This is embodied by figures like Naomi Wu, a self-proclaimed "cyborg" and DIY tech enthusiast from Shenzhen. Wu creates open-source technology and shares her designs freely, challenging Western notions of intellectual property. Her work is not about creating something entirely new from scratch, but about modifying, improving, and making technology accessible. Wang extends this idea to agriculture, visiting the Rice Harmony Cooperative, where farmers use traditional, organic methods that prioritize community and sustainability over scale. This form of "shanzhai farming" represents a different kind of innovation—one focused on care, maintenance, and collective well-being rather than profit and disruption.

The All-Seeing State is Limited by Human Realities

Key Insight 5

Narrator: In the city of Guiyang, Wang gets a firsthand look at China's infamous surveillance state, visiting a police station to see the "Real Population Platform." An officer named Xiaoli demonstrates a system that maps the city's urban villages, linking biometric data and personal information to every household, aiming for "total population control." Yet, the reality is far from the seamless, all-knowing system often portrayed.

Xiaoli candidly explains the platform's flaws. Data collection is a messy, manual process. Landlords, some of whom are illiterate, must voluntarily register tenants. Different government databases are incompatible, creating digital silos. The system is a patchwork of human effort and technological limitations. When Wang asks about predictive policing, Xiaoli scoffs, "If we could actually prevent crime, that would mean I found a way to predict the future. None of us can predict the future." This encounter reveals a crucial insight: the ambition of technological control often crumbles against the messy, unpredictable, and unquantifiable nature of human life.

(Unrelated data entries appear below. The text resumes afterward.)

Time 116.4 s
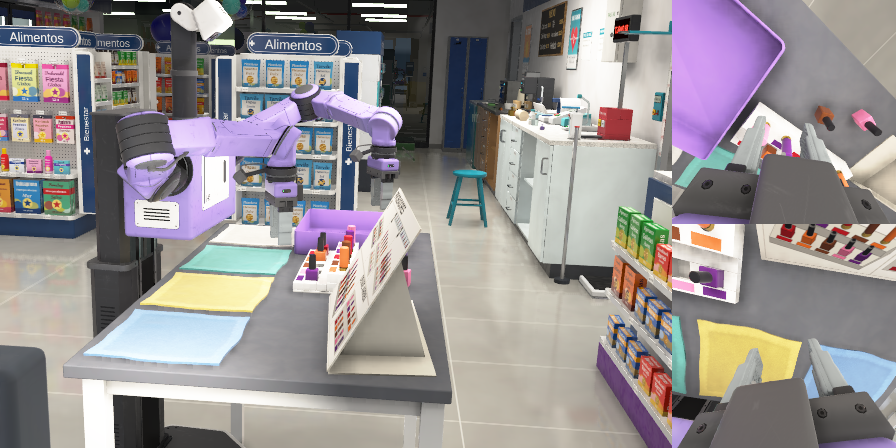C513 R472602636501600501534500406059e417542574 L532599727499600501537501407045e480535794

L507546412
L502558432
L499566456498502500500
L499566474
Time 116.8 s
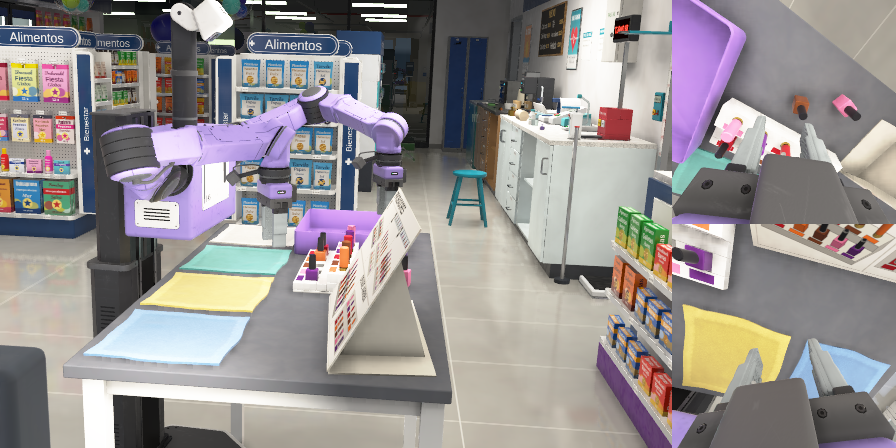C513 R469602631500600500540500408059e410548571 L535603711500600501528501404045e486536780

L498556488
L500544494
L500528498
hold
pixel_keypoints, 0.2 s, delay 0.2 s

E-Commerce Creates Both Opportunity and Precarity

Key Insight 6

Narrator: The book travels to Dinglou, a "Taobao Village" that lifted itself out of poverty by manufacturing and selling Halloween costumes online. The village is a testament to the transformative power of e-commerce, with banners proclaiming, "Nothing beats coming back to your hometown to run a Taobao business!" Villagers like Ren Qingsheng went from being struggling farmers to successful entrepreneurs, learning to use computers and navigate the global marketplace from their homes.

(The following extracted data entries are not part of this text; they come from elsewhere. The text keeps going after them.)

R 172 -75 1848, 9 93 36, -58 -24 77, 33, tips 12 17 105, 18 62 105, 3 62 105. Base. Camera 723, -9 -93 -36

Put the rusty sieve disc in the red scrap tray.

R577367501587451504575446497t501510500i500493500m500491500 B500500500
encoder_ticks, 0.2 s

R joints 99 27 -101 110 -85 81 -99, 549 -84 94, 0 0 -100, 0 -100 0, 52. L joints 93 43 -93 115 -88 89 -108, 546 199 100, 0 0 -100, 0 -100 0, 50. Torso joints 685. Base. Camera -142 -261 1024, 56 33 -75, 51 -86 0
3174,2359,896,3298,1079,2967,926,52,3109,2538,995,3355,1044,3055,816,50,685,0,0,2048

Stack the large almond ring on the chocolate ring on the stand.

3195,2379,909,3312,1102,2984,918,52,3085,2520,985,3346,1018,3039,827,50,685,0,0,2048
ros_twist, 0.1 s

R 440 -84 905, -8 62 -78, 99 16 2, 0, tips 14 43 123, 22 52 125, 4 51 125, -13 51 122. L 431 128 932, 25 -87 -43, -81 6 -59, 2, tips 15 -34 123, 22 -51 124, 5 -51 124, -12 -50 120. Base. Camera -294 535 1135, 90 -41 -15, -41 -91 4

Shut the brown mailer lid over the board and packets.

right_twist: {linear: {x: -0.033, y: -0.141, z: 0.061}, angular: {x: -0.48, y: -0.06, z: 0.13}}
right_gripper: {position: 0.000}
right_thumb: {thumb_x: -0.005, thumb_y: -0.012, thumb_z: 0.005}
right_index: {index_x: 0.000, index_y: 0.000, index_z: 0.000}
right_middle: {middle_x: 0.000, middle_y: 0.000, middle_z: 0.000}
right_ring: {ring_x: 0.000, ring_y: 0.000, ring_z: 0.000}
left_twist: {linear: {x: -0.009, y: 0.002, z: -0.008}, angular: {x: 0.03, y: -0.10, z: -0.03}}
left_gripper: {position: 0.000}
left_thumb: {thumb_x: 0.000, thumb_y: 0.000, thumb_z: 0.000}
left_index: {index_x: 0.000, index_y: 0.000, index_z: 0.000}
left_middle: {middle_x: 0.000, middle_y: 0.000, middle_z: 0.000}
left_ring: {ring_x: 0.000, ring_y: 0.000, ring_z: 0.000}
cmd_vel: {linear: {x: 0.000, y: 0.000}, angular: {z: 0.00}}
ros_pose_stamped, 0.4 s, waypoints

But this success story has a dark side. The villagers are now completely dependent on Alibaba's platform, which one disgruntled merchant claims "sucks the blood out of us" with its fees and rules. The relentless pace of online retail creates a culture of overwork and environmental waste. This mirrors the global gig economy, where platforms create opportunities but also offload risk onto their most vulnerable users. The digital marketplace, while connecting rural China to the world, creates a new form of dependence, where economic survival is tied to the algorithms and business models of a distant tech giant.

Conclusion

Narrator: Ultimately, Blockchain Chicken Farm argues that technology is never neutral. It is a cultural product, shaped by the histories, anxieties, and ambitions of the people who create and use it. In rural China, technology is not simply a tool for optimization but a powerful force that is reshaping relationships, communities, and the very definition of a good life. It is a landscape of profound contradictions, where digital connectivity coexists with deep-seated traditions, and where the promise of a better future is constantly negotiated against the ghosts of the past.

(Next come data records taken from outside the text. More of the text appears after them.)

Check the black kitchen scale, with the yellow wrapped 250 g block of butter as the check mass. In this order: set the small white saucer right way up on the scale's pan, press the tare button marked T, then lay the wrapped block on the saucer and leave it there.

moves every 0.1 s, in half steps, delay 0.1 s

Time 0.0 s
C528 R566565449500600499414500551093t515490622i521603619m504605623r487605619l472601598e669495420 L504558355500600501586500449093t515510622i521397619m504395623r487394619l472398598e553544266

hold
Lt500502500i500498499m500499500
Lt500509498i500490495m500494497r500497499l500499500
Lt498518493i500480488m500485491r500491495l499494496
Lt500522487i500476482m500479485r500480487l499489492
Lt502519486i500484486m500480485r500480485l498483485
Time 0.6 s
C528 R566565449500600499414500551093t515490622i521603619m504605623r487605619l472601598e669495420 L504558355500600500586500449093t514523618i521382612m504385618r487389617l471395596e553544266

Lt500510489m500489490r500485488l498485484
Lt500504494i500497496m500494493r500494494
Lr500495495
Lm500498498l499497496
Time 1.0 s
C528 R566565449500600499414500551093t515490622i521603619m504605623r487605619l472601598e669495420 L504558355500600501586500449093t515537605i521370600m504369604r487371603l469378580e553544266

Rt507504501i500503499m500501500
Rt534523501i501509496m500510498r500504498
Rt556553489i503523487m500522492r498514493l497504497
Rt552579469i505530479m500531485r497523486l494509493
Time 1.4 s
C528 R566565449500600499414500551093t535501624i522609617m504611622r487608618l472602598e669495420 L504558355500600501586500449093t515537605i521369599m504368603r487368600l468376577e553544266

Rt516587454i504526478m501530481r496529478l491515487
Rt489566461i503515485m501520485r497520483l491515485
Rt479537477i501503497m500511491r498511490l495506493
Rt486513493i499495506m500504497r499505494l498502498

The book's most challenging idea is that we must move beyond the simplistic binary of technology as either utopian savior or dystopian overlord. Instead, we must learn to see it as Wang does: a complex, messy, and deeply human endeavor. It leaves us with a critical task: to look at the technology in our own lives and ask not just what it does, but what assumptions about the world are embedded within it, and what kind of future it is quietly building for us all.